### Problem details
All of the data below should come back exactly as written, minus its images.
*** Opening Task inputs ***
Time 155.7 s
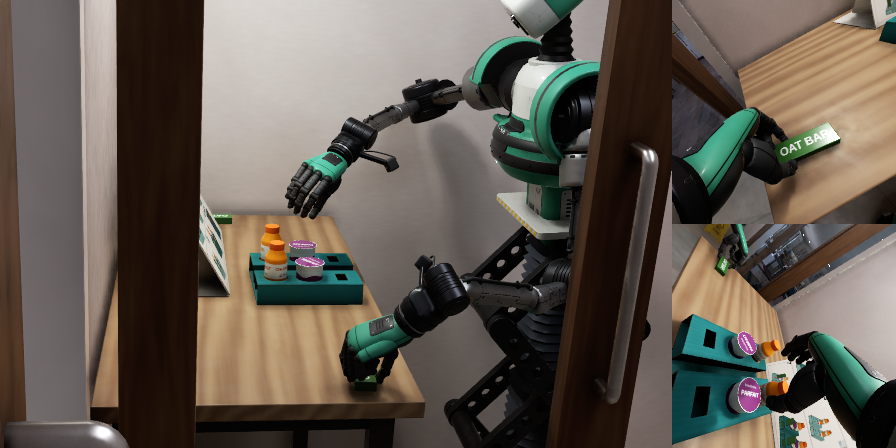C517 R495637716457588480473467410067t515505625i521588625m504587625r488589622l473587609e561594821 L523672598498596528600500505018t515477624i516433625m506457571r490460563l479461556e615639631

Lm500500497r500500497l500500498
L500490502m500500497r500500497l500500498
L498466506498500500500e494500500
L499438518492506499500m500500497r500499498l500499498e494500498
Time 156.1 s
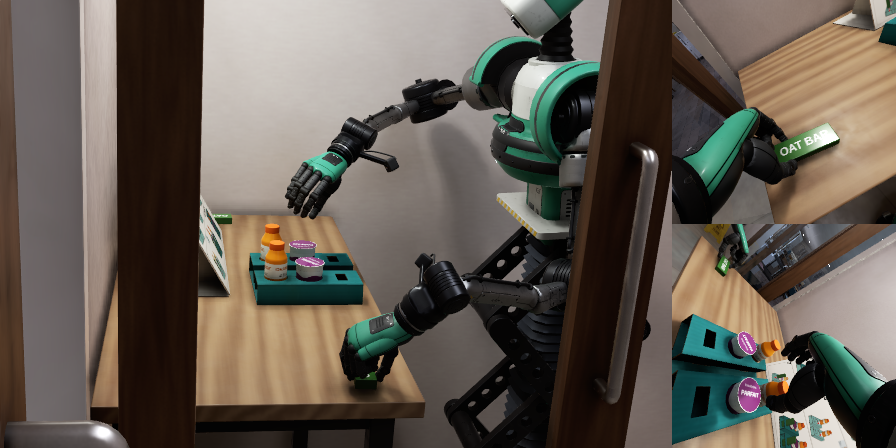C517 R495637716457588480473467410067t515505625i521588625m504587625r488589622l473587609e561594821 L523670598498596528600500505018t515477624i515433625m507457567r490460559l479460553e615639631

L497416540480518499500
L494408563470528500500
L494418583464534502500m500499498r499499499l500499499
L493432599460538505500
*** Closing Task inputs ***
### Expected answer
Time 155.7 s
C517 R495637716457588480473467410067t515505625i521588625m504587625r488589622l473587609e561594821 L523672598498596528600500505018t515477624i516433625m506457571r490460563l479461556e615639631

Lm500500497r500500497l500500498
L500490502m500500497r500500497l500500498
L498466506498500500500e494500500
L499438518492506499500m500500497r500499498l500499498e494500498
Time 156.1 s
C517 R495637716457588480473467410067t515505625i521588625m504587625r488589622l473587609e561594821 L523670598498596528600500505018t515477624i515433625m507457567r490460559l479460553e615639631

L497416540480518499500
L494408563470528500500
L494418583464534502500m500499498r499499499l500499499
L493432599460538505500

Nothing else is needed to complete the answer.